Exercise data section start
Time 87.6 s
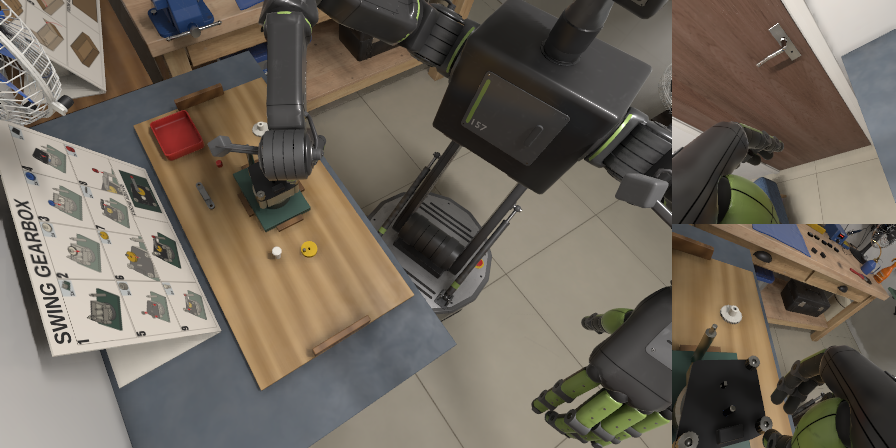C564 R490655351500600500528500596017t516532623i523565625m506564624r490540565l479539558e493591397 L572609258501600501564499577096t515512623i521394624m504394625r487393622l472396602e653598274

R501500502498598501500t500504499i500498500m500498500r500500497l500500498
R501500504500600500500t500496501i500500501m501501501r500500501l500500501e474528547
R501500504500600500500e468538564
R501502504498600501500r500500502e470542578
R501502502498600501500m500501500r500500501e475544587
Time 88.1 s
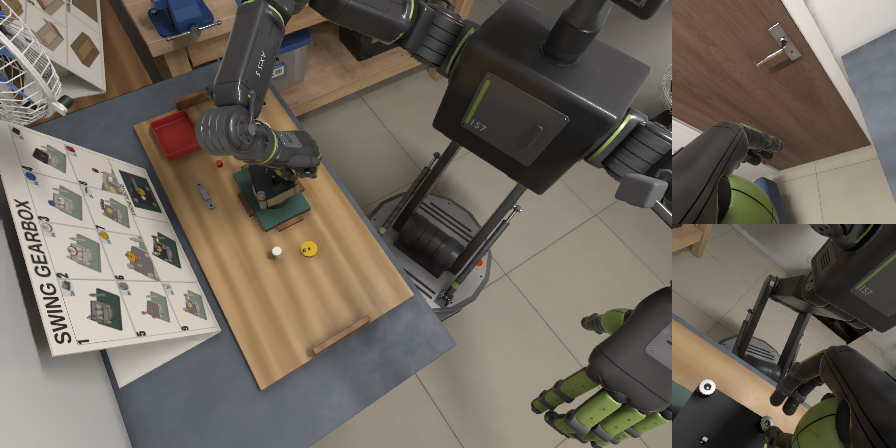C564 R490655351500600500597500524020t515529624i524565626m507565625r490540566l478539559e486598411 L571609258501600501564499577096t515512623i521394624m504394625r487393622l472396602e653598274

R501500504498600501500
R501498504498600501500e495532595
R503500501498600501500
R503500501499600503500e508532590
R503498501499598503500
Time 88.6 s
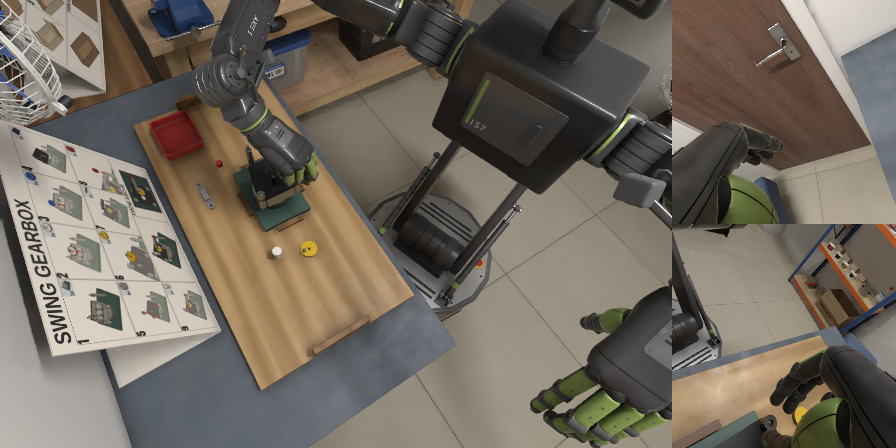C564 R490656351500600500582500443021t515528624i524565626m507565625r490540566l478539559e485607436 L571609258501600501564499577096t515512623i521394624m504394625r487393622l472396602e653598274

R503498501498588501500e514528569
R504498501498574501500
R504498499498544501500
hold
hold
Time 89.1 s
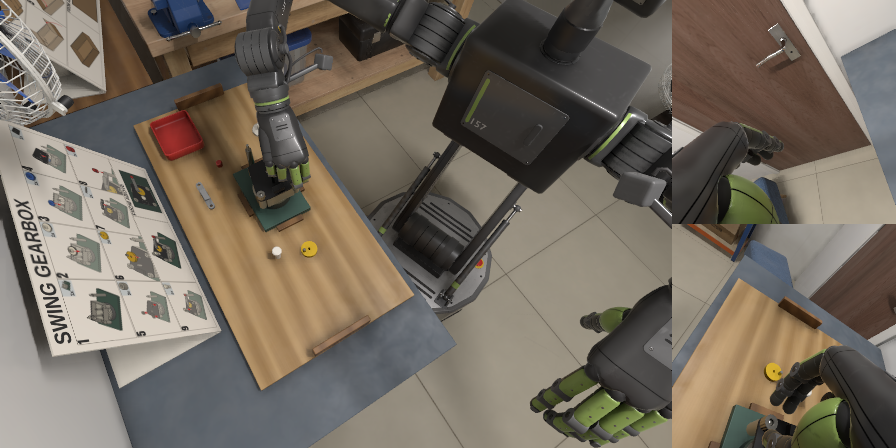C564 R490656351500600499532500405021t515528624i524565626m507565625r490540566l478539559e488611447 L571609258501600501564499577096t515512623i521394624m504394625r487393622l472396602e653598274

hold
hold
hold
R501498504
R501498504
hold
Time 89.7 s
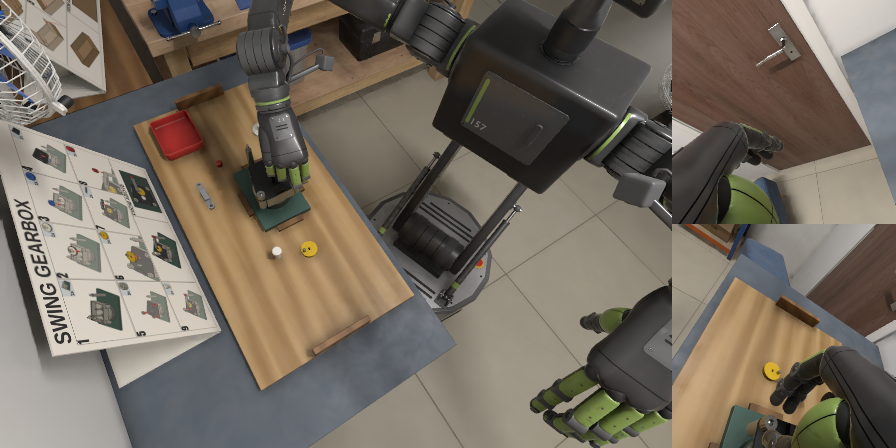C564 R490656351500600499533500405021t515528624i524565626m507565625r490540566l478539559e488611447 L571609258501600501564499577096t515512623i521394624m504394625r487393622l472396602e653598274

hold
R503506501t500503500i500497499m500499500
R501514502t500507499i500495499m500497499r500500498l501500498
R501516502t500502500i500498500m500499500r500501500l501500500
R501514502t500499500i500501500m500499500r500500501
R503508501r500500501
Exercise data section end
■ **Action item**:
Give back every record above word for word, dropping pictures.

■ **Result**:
Time 87.6 s
C564 R490655351500600500528500596017t516532623i523565625m506564624r490540565l479539558e493591397 L572609258501600501564499577096t515512623i521394624m504394625r487393622l472396602e653598274

R501500502498598501500t500504499i500498500m500498500r500500497l500500498
R501500504500600500500t500496501i500500501m501501501r500500501l500500501e474528547
R501500504500600500500e468538564
R501502504498600501500r500500502e470542578
R501502502498600501500m500501500r500500501e475544587
Time 88.1 s
C564 R490655351500600500597500524020t515529624i524565626m507565625r490540566l478539559e486598411 L571609258501600501564499577096t515512623i521394624m504394625r487393622l472396602e653598274

R501500504498600501500
R501498504498600501500e495532595
R503500501498600501500
R503500501499600503500e508532590
R503498501499598503500
Time 88.6 s
C564 R490656351500600500582500443021t515528624i524565626m507565625r490540566l478539559e485607436 L571609258501600501564499577096t515512623i521394624m504394625r487393622l472396602e653598274

R503498501498588501500e514528569
R504498501498574501500
R504498499498544501500
hold
hold
Time 89.1 s
C564 R490656351500600499532500405021t515528624i524565626m507565625r490540566l478539559e488611447 L571609258501600501564499577096t515512623i521394624m504394625r487393622l472396602e653598274

hold
hold
hold
R501498504
R501498504
hold
Time 89.7 s
C564 R490656351500600499533500405021t515528624i524565626m507565625r490540566l478539559e488611447 L571609258501600501564499577096t515512623i521394624m504394625r487393622l472396602e653598274

hold
R503506501t500503500i500497499m500499500
R501514502t500507499i500495499m500497499r500500498l501500498
R501516502t500502500i500498500m500499500r500501500l501500500
R501514502t500499500i500501500m500499500r500500501
R503508501r500500501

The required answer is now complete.